In August 2022, Mr Bailey, one of the two prisoners bringing the claim had obtained urgent interim relief to ensure that prison service witnesses were not prevented from giving recommendations at his imminent oral parole hearing.  

https://www.lawnews.co.uk/legal-news/high-court-disapplies-justice-secretarys-new-parole-hearing-guidance-for-first-time/

https://www.no5.com/media/news/high-court-protects-right-of-parole-board-to-obtain-evidence-unhindered-by-secretary-of-state/

In the course of the full hearing of the judicial review on 1 and 2 March 2023, the Secretary of State confirmed through Counsel that he had abandoned his previous view that Rule 2(22) prevented witnesses from expressing views on suitability for release orally, or in addendum reports. Instead, he now considered the rule change to only affect initial reports written at the time of referral to the Parole Board (“the narrow construction”).

In their judgment, Macur LJ and Chamberlain J held that the narrow construction was the correct construction of Rule 2(22). However, the rule change was made for an improper purpose, namely an impermissible interference with a judicial process and an attempt by a party (i.e. the Secretary of State) to judicial proceedings to influence to his own advantage the substance of the evidence given by witnesses employed or engaged by him.

Moreover, on its narrow construction, the reasons advanced for making Rule 2(22) did not provide a rational justification for it: if witnesses were able to give recommendations once directed to do so by the Parole Board in addendum reports or oral evidence, the basis advanced for the amendment – the Secretary of State’s intention to prevent professionals from giving views contradicting any single corporate view – was undermined.

The Court also considered guidance drawn up by the Secretary of State in July 2022 to be unlawful, as it had instructed employees of HM Prison and Probation Service (“HMPPS”), without any legal basis, to refuse to give views on release or progression to open conditions in any written report or to answer any questions deemed to be eliciting such views in an oral hearing. The Secretary of State had improperly sought to give mandatory language guidance to the witnesses in his employ.

New guidance issued in October 2022, ostensibly replacing the July guidance, was equally unlawful because HMPPS staff were never told that the July guidance had misstated the law nor that they should disregard the training given to them on the basis of that guidance. In any event, the October 2022 guidance would still be understood by its readers as an instruction or encouragement not to give a view or recommendation even if they felt able to give one and had been instructed by the Parole Board to do so. The October guidance thus also misstated the law and induced staff to breach their legal obligations.

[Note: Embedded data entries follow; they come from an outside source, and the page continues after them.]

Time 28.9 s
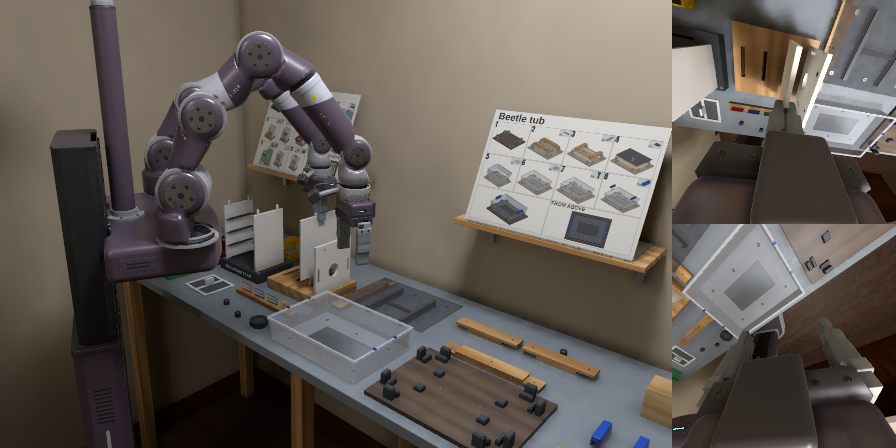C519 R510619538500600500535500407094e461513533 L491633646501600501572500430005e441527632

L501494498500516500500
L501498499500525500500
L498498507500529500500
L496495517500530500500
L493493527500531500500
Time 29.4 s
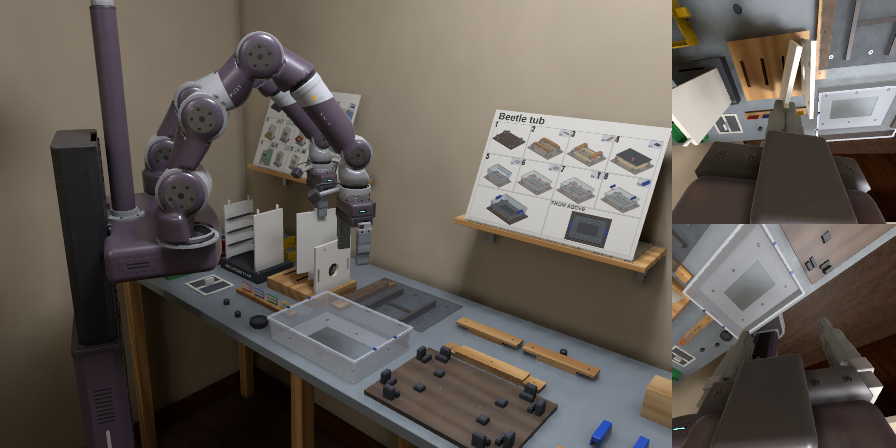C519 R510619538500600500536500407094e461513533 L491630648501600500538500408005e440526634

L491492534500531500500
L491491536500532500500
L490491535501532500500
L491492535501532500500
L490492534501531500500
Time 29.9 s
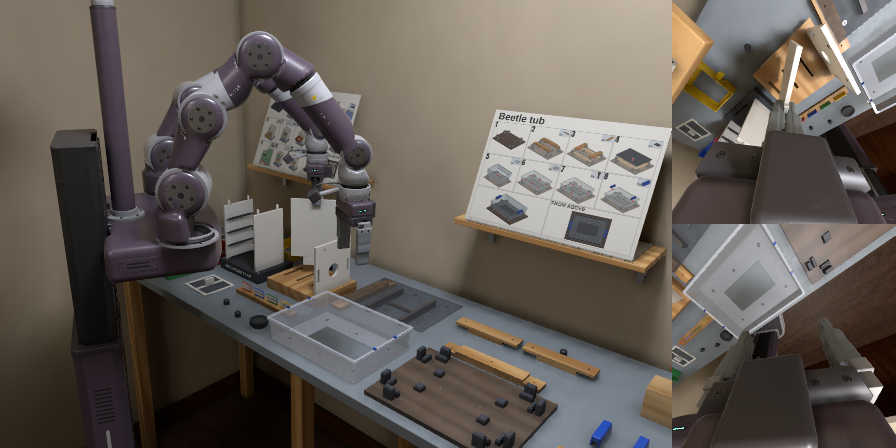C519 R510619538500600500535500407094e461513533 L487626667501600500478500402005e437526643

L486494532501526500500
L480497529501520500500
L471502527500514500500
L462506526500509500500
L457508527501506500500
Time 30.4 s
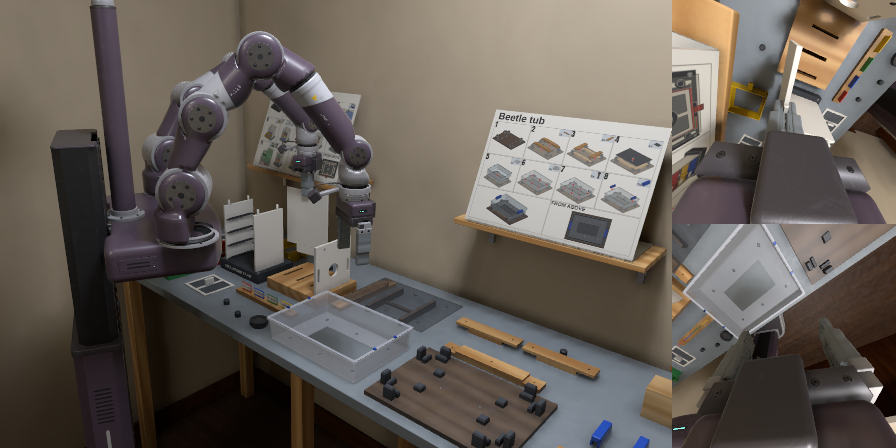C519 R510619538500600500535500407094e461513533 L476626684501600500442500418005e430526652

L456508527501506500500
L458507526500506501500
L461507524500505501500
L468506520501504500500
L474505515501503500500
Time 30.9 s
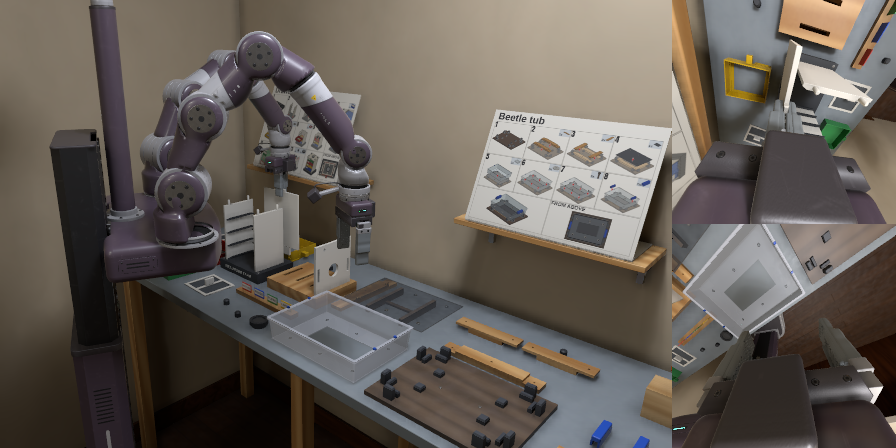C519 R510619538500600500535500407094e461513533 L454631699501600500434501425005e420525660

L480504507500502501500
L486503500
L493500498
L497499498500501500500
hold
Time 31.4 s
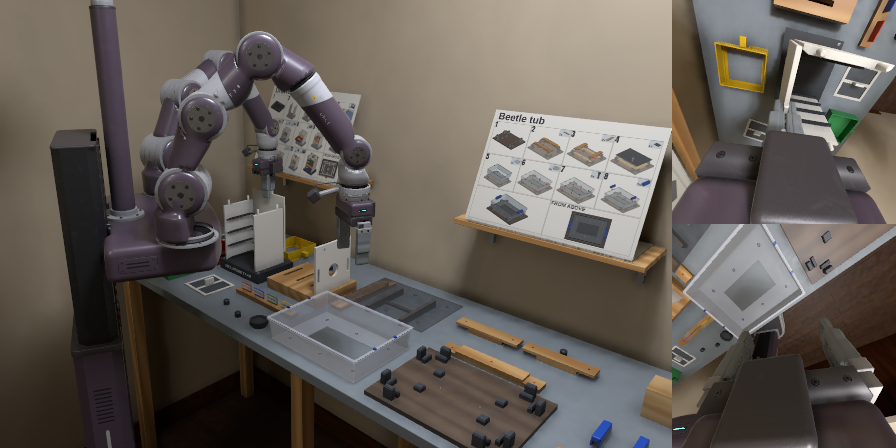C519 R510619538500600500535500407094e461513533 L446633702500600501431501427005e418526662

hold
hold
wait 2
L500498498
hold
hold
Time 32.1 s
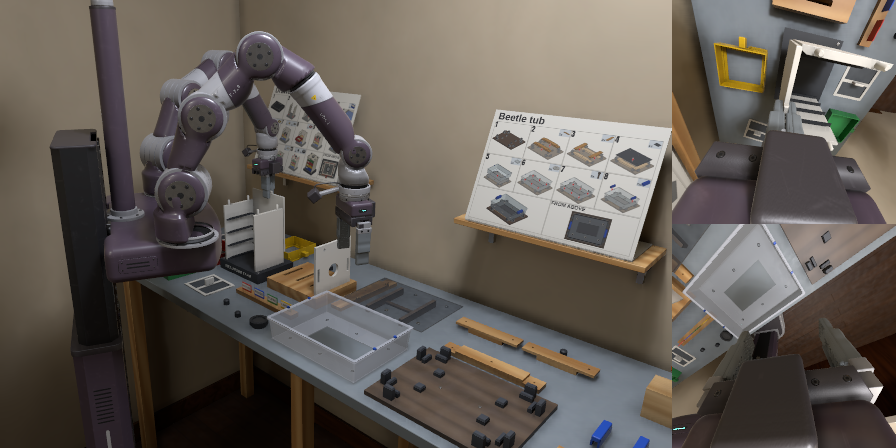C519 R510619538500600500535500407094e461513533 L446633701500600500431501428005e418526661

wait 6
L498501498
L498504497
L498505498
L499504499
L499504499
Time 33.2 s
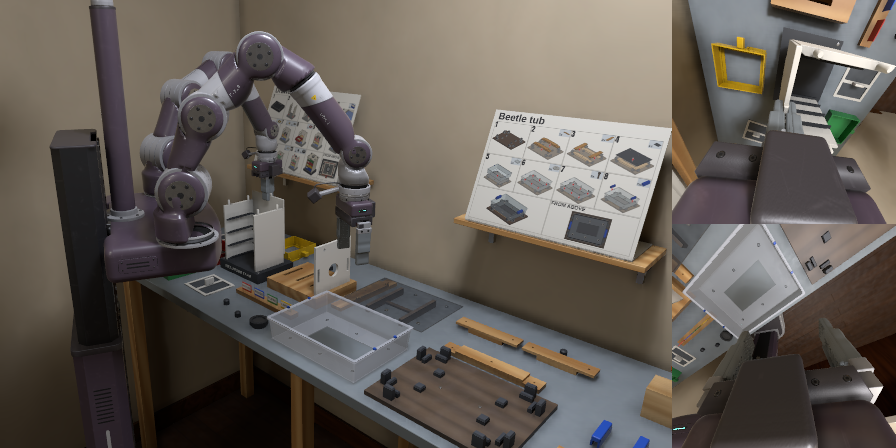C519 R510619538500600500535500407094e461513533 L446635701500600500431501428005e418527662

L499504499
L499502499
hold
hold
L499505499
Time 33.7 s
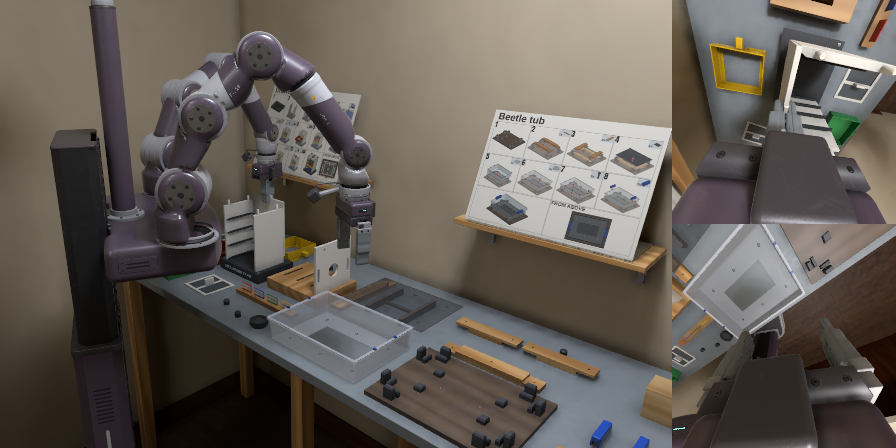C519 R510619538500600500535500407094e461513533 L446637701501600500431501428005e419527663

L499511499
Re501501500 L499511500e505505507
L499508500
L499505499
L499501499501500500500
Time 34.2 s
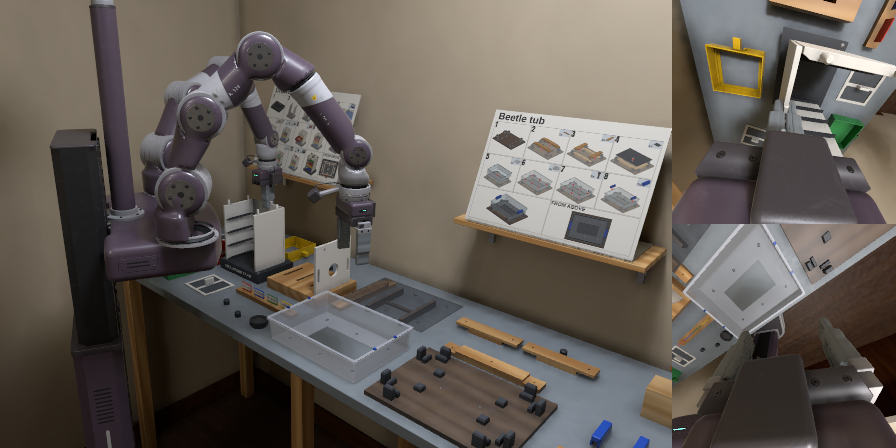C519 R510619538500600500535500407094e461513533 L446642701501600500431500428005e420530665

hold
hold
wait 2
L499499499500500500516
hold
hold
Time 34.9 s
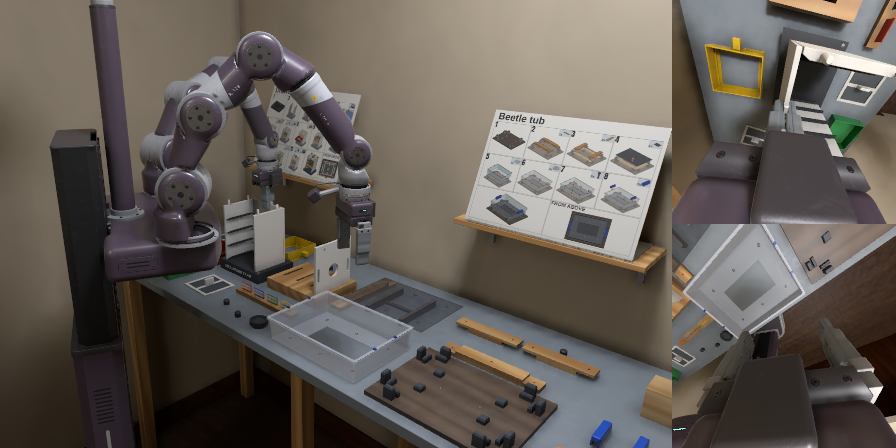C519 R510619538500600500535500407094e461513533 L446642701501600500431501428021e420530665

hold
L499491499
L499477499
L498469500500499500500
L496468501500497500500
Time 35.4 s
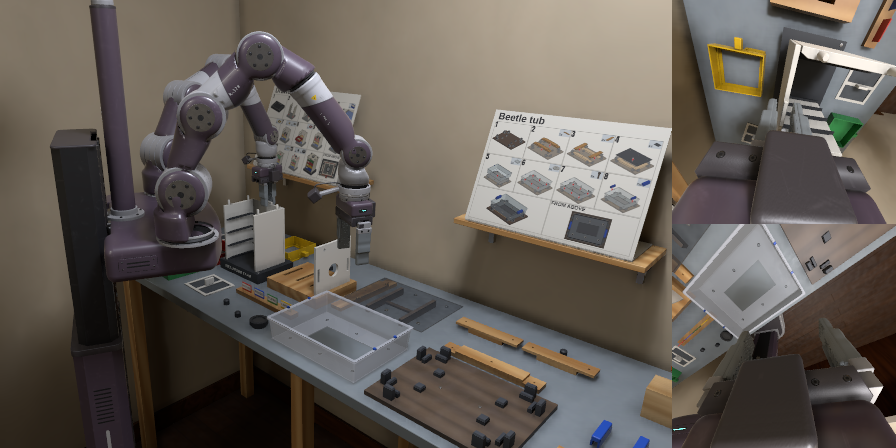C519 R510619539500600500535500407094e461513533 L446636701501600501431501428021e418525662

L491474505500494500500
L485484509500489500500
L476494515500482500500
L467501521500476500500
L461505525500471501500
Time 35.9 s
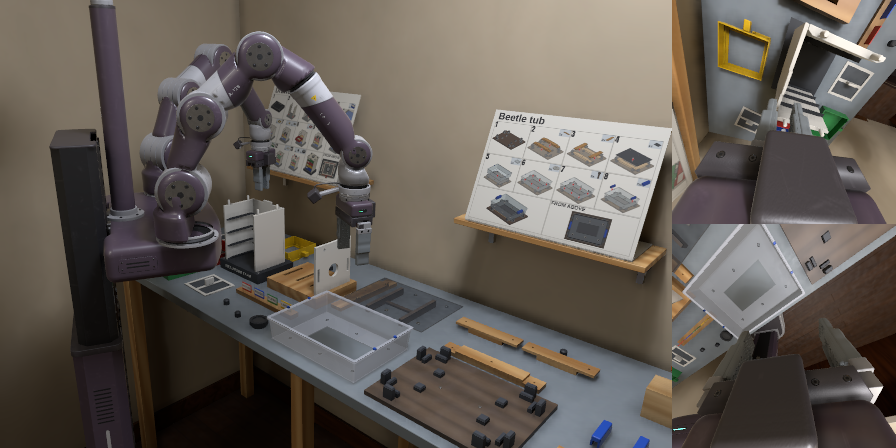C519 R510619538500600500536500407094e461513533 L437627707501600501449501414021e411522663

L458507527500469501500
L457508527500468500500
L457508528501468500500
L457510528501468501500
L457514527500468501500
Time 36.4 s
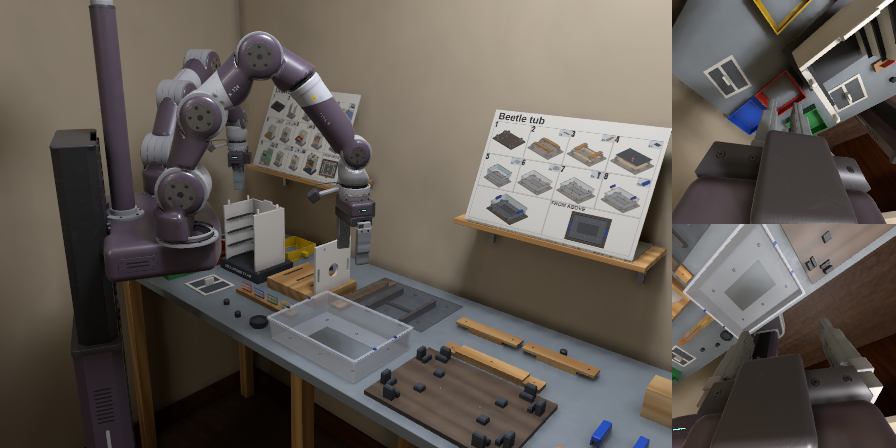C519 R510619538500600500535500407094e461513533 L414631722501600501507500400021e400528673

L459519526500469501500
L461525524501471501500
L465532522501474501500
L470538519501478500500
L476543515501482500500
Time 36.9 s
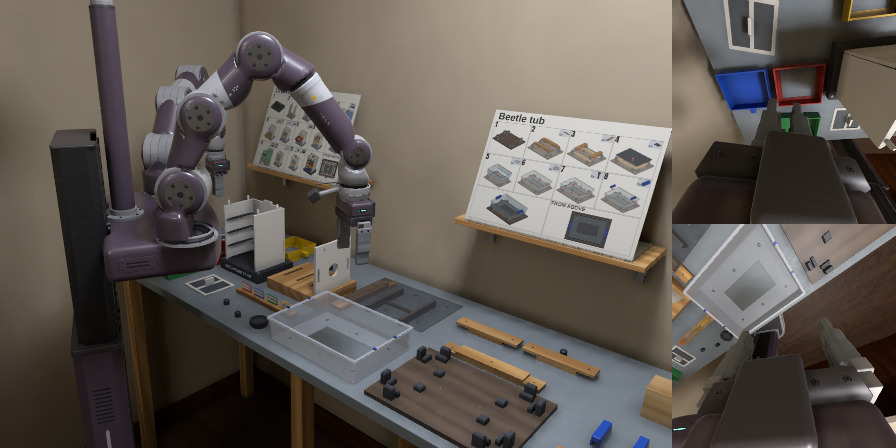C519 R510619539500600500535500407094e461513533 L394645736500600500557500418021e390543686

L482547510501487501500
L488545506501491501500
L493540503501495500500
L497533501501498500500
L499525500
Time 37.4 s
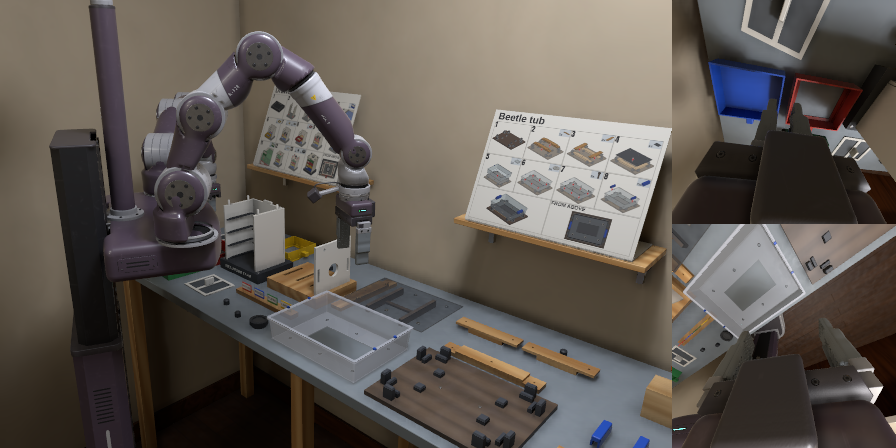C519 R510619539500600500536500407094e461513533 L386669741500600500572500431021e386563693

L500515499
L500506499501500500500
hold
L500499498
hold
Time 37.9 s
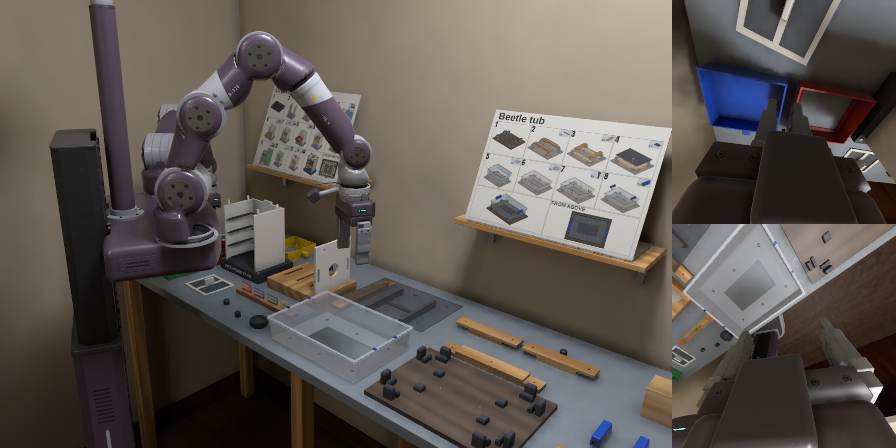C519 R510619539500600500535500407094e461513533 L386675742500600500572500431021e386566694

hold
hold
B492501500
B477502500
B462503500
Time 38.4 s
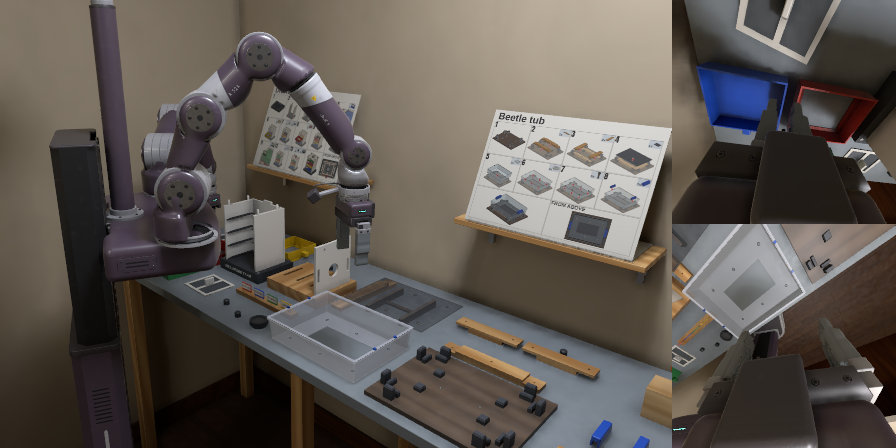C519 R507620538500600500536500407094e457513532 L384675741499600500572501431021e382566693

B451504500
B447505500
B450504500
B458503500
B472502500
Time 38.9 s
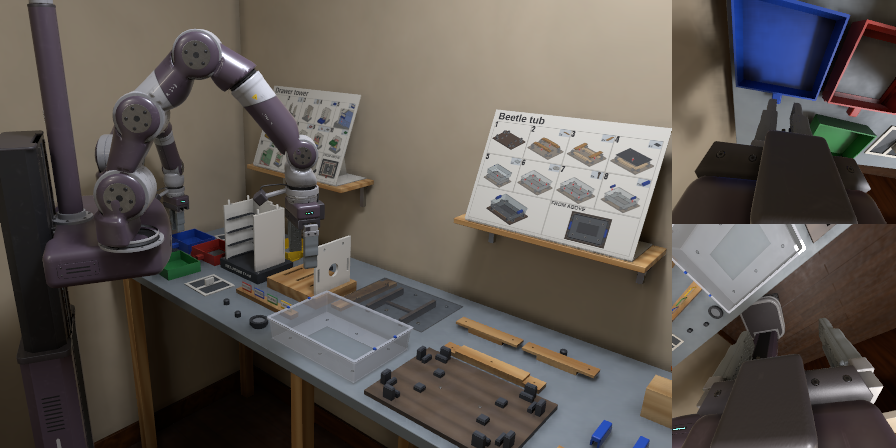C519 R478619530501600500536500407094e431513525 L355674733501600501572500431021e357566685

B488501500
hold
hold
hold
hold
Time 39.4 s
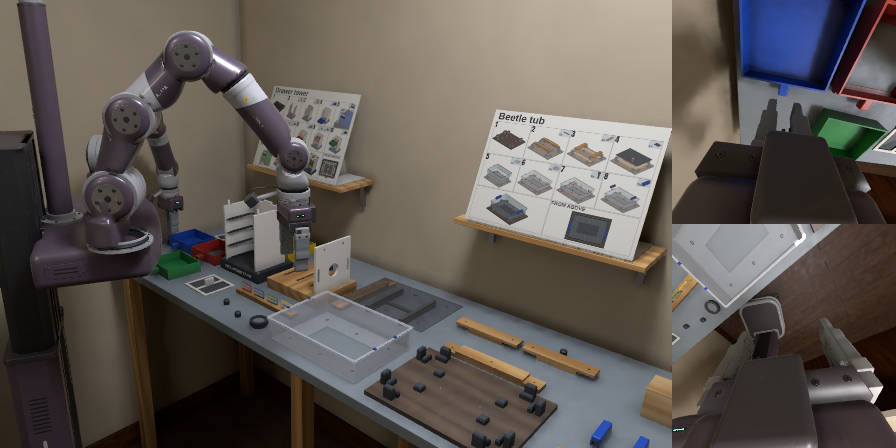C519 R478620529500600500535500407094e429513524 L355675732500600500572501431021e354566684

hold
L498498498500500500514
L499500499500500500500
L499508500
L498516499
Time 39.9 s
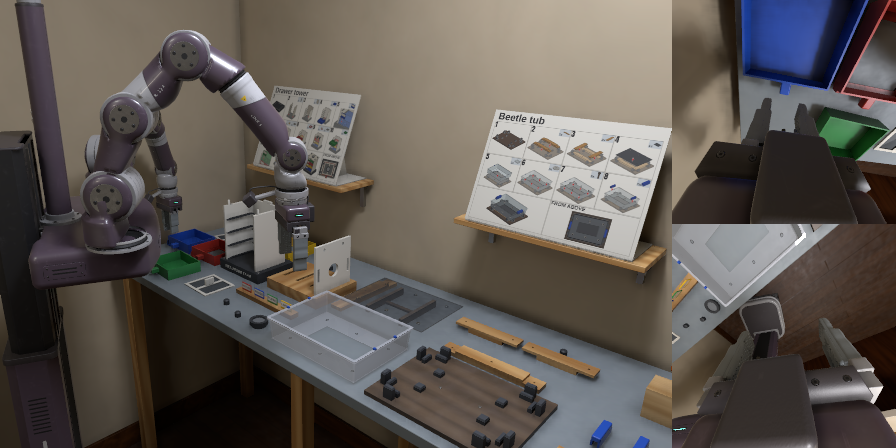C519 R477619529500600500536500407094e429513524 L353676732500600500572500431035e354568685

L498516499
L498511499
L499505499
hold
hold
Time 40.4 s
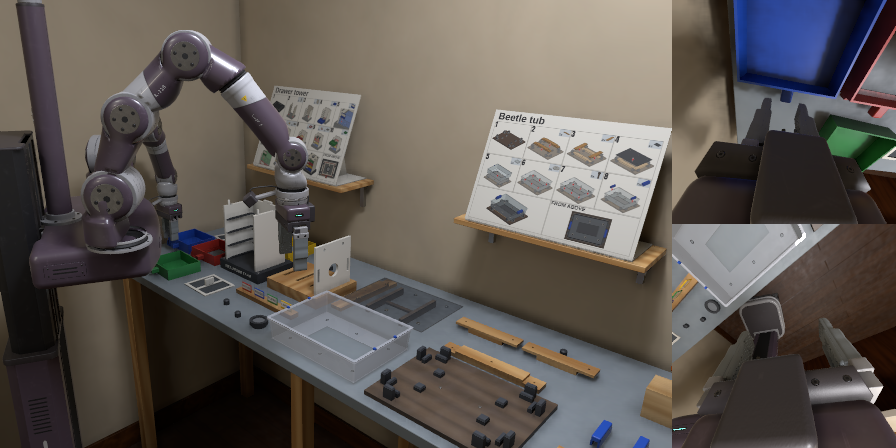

The Court recorded that in the period from the Amendment Rules entering into force to the date of the withdrawal of the July Guidance, 3,933 cases were decided on the papers and in 912 cases, an oral hearing was directed. In the period from the issue of the October Guidance until the end of February 2023, 5,777 cases were decided on the papers and in a further 1,432, an oral hearing was directed.

The Court observed that “the July Guidance is bound to have had concrete effects in many of the thousands of other cases where reports were prepared, or oral hearings held, on or after 14 July 2022 and before 4 October 2022. If the guidance applied in these cases was unlawful, there is a public interest in a declaration to that effect” [127].

Together with the publication of its judgment, the Divisional Court invited the parties to make further submissions on (i) whether the guidance issued by the Secretary of State had induced HMPPS staff to commit contempt of court (in the form of ordering or encouraging them not to comply with Parole Board directions for recommendations in written reports or oral evidence) and (ii) on the Parole Board’s powers to enforce compliance with directions and to sanction witnesses who refuse to answer questions in oral hearings. A further hearing on these questions, the form of relief, and any application for permission to appeal will take place before the same constitution of the Court on 4 April 2023.

The Court noted “it is not satisfactory to leave hanging the question whether guidance issued by the Secretary of State has induced HMPPS staff to commit contempt of court” and “there is a strong public interest in resolving whether and, if so, how the Board can in the future enforce compliance with its directions and sanction refusals by the witnesses who appear before it to answer questions in oral hearings” [164].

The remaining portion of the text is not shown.